At first I was very emotional and frantic. I did what I thought I could to save the deal. It’s going away anyway. Over time I have become resigned to it. But what is surprising me is that I’m also feeling more protective and defiant when I think about my creativity and my talent. I’m like one of those American Idol contestants who gets rejected in the very first round. Told he cannot sing, the young man says “Oh yeah?! I’ll show YOU!”
Meanwhile, the universe reaches out its long arms and snags me with successes in other areas. The “secretary” areas. I don’t mean to downplay those successes, but those are not things that I sought. Although I am doing better at staying focused on my creative goals, the rejections make me needy, and the validation (and money) that come from other areas are welcome at the time. While these other projects are going I don’t have time to dwell on how disappointed I am that the job I love went away, or the essay I pitched was turned down, or I got passed over for some other opportunity.
So for the next few months the writing I love will no longer be my “day job.” I’ll continue my creative work on the off times – in the evenings, on the weekends, or as inspiration strikes me and makes me sneak away from my family to capture the words on the keyboard like a gambler frantically grabbing at the jackpot of coins pouring from the slot machine. Sometimes that happens.
My reaction to rejection or disappointment is a model for my children, too. As Kyle gets older and faces bigger challenges at school and in friendships, I have seen him go through parallel experiences. I have also seen him have epic meltdowns that look frighteningly like the ones I know I have had in my life. I think to myself “I wonder where he gets that?” but as soon as I do I know the answer.
Considering my children, I resolve to handle rejection in a less obviously emotional way. I want them to see me as a positive, creative woman, and I want to model that it is okay to be disappointed when something doesn’t work out, but that it is better to pick yourself up and try something different or new to make your goal a reality than to give up completely. And that sometimes it is okay to change your goals.
If only it was easier said than done. I’ll get back to the work I love, soon. I’ll show YOU! In the meantime, excuse me while I go make some coffee, fill out a spreadsheet, adjust the schedule, and take a memo.
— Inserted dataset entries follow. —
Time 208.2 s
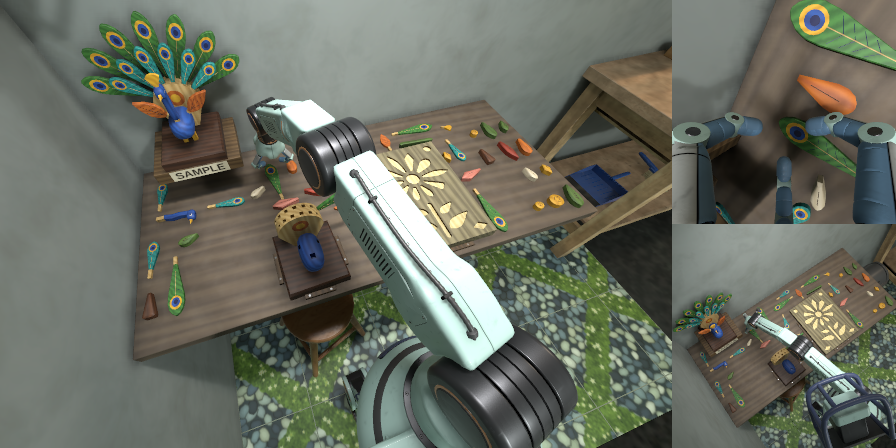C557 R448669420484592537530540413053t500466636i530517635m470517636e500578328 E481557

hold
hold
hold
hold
All at the same time.
I told you I’m good.
You’ll notice a trend in these songs. Many of them are about loss, or memories. Maybe it’s my age, or the losses I have suffered, which by comparison to people around the world are tame. Maybe it’s the weird place I’m in, creatively, professionally, personally. But lines like this fill me with longing and regret:
I’m ninety nine for a moment
Dying for just another moment
And I’m just dreaming
Counting the ways to where you are
Who am I missing? Is it a love lost? A friend lost? A family member lost? Or is it myself, lost? Undefined, caught in this time of my life that is labeled mostly as Mother/Wife, partially as Writer/Friend, often fully self-appointed Mess.
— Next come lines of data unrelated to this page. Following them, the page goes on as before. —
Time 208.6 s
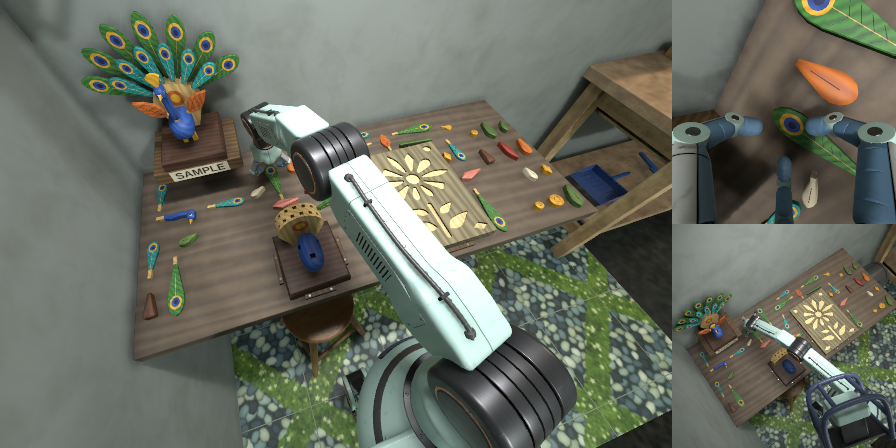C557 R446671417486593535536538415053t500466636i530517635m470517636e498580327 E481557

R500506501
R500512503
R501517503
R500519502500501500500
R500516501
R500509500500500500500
I had actually avoided “100 Years” since it was released a few years ago. Just the open tinkly piano notes were enough to make me change the station or click away, because in an instant I knew what the song’s lyrics meant. The passage of time, the chances missed, the lost youth, the fading life. In a twist, it was my children who lingered on the song tonight, dancing to the Kidz Bop channel on Pandora. I heard the song come on and I moved to skip it and Brady said “No, I love this song!” and they started a funny little dance.
I didn’t make it past the first verse. I came up here with my half glass of wine to write this post, and I watched the video and read the lyrics. I saw all of my selves, and my grandparents, and the people who died too young. I saw my lost loves and my found love. If this was an old-school CRT monitor, I would see myself, too.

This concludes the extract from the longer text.